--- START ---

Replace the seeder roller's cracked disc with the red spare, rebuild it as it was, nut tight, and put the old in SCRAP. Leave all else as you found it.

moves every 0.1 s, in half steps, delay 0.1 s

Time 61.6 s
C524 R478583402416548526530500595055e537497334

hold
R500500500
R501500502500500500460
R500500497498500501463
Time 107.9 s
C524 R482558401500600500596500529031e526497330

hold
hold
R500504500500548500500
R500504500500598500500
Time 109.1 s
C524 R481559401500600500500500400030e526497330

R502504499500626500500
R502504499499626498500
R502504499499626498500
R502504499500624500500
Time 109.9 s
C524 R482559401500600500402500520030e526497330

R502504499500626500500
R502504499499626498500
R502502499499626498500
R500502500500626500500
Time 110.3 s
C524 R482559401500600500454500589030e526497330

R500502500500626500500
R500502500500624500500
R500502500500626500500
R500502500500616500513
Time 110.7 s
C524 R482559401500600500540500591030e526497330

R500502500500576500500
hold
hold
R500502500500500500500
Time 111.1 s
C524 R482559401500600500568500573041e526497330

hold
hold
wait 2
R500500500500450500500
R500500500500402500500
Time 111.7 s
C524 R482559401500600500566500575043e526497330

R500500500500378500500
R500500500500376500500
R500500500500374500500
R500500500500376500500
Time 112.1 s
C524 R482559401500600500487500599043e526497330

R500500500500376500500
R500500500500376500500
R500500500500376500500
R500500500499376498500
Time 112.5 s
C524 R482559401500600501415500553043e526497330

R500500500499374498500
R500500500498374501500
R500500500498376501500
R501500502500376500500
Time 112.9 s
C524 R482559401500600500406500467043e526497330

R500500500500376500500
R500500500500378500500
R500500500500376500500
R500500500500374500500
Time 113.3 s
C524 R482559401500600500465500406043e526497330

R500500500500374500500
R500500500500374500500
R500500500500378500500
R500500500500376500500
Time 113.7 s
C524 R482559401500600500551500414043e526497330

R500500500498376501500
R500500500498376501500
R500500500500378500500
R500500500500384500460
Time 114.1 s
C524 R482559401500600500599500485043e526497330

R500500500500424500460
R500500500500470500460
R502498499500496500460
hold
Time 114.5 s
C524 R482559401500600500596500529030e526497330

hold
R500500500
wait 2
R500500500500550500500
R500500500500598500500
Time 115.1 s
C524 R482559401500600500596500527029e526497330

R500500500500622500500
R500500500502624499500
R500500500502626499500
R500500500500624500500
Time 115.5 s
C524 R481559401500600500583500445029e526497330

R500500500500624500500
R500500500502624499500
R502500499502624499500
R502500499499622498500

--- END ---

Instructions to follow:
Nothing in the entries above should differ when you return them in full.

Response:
Replace the seeder roller's cracked disc with the red spare, rebuild it as it was, nut tight, and put the old in SCRAP. Leave all else as you found it.

moves every 0.1 s, in half steps, delay 0.1 s

Time 61.6 s
C524 R478583402416548526530500595055e537497334

hold
R500500500
R501500502500500500460
R500500497498500501463
Time 107.9 s
C524 R482558401500600500596500529031e526497330

hold
hold
R500504500500548500500
R500504500500598500500
Time 109.1 s
C524 R481559401500600500500500400030e526497330

R502504499500626500500
R502504499499626498500
R502504499499626498500
R502504499500624500500
Time 109.9 s
C524 R482559401500600500402500520030e526497330

R502504499500626500500
R502504499499626498500
R502502499499626498500
R500502500500626500500
Time 110.3 s
C524 R482559401500600500454500589030e526497330

R500502500500626500500
R500502500500624500500
R500502500500626500500
R500502500500616500513
Time 110.7 s
C524 R482559401500600500540500591030e526497330

R500502500500576500500
hold
hold
R500502500500500500500
Time 111.1 s
C524 R482559401500600500568500573041e526497330

hold
hold
wait 2
R500500500500450500500
R500500500500402500500
Time 111.7 s
C524 R482559401500600500566500575043e526497330

R500500500500378500500
R500500500500376500500
R500500500500374500500
R500500500500376500500
Time 112.1 s
C524 R482559401500600500487500599043e526497330

R500500500500376500500
R500500500500376500500
R500500500500376500500
R500500500499376498500
Time 112.5 s
C524 R482559401500600501415500553043e526497330

R500500500499374498500
R500500500498374501500
R500500500498376501500
R501500502500376500500
Time 112.9 s
C524 R482559401500600500406500467043e526497330

R500500500500376500500
R500500500500378500500
R500500500500376500500
R500500500500374500500
Time 113.3 s
C524 R482559401500600500465500406043e526497330

R500500500500374500500
R500500500500374500500
R500500500500378500500
R500500500500376500500
Time 113.7 s
C524 R482559401500600500551500414043e526497330

R500500500498376501500
R500500500498376501500
R500500500500378500500
R500500500500384500460
Time 114.1 s
C524 R482559401500600500599500485043e526497330

R500500500500424500460
R500500500500470500460
R502498499500496500460
hold
Time 114.5 s
C524 R482559401500600500596500529030e526497330

hold
R500500500
wait 2
R500500500500550500500
R500500500500598500500
Time 115.1 s
C524 R482559401500600500596500527029e526497330

R500500500500622500500
R500500500502624499500
R500500500502626499500
R500500500500624500500
Time 115.5 s
C524 R481559401500600500583500445029e526497330

R500500500500624500500
R500500500502624499500
R502500499502624499500
R502500499499622498500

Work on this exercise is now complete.